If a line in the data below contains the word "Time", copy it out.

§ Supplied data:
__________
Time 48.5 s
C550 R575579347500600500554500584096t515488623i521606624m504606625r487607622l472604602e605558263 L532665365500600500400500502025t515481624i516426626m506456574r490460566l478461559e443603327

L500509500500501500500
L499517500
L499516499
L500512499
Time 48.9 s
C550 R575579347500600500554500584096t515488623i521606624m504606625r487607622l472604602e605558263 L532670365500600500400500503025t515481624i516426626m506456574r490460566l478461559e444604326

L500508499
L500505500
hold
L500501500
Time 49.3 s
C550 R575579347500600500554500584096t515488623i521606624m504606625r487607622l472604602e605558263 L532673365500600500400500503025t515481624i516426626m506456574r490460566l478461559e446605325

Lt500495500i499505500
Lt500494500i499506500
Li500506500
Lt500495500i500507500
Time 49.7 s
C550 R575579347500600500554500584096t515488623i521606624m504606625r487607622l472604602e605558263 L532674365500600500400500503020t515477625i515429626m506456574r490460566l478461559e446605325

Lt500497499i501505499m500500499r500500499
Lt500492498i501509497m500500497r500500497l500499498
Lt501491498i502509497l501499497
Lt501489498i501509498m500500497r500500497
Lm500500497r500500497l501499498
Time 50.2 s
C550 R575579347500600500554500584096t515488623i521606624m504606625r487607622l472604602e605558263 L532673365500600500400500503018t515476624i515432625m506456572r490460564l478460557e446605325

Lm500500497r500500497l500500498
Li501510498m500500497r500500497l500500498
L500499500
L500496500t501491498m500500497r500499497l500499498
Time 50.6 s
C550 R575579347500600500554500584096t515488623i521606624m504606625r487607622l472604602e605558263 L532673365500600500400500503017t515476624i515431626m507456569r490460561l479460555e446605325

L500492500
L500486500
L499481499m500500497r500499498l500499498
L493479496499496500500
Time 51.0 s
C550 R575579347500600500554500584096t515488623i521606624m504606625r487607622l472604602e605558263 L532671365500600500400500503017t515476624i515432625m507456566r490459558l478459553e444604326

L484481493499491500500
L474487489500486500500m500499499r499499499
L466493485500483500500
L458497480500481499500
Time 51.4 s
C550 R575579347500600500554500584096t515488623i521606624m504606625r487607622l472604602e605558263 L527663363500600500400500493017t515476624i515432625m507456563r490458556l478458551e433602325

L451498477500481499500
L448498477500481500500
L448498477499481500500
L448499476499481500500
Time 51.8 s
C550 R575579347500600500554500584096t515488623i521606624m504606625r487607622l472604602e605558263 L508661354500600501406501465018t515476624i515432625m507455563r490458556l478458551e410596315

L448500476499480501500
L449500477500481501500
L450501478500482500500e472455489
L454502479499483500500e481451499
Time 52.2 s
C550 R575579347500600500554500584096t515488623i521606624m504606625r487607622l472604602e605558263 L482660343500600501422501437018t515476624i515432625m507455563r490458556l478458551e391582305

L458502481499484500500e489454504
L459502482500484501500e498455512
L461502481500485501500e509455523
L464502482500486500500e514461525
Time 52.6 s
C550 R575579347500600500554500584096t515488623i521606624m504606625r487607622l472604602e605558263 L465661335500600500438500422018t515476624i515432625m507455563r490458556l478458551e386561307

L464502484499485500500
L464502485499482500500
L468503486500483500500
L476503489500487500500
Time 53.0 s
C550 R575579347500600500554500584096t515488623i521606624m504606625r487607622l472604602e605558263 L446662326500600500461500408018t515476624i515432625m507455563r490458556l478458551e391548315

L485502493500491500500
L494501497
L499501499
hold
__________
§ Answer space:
Time 48.5 s
Time 48.9 s
Time 49.3 s
Time 49.7 s
Time 50.2 s
Time 50.6 s
Time 51.0 s
Time 51.4 s
Time 51.8 s
Time 52.2 s
Time 52.6 s
Time 53.0 s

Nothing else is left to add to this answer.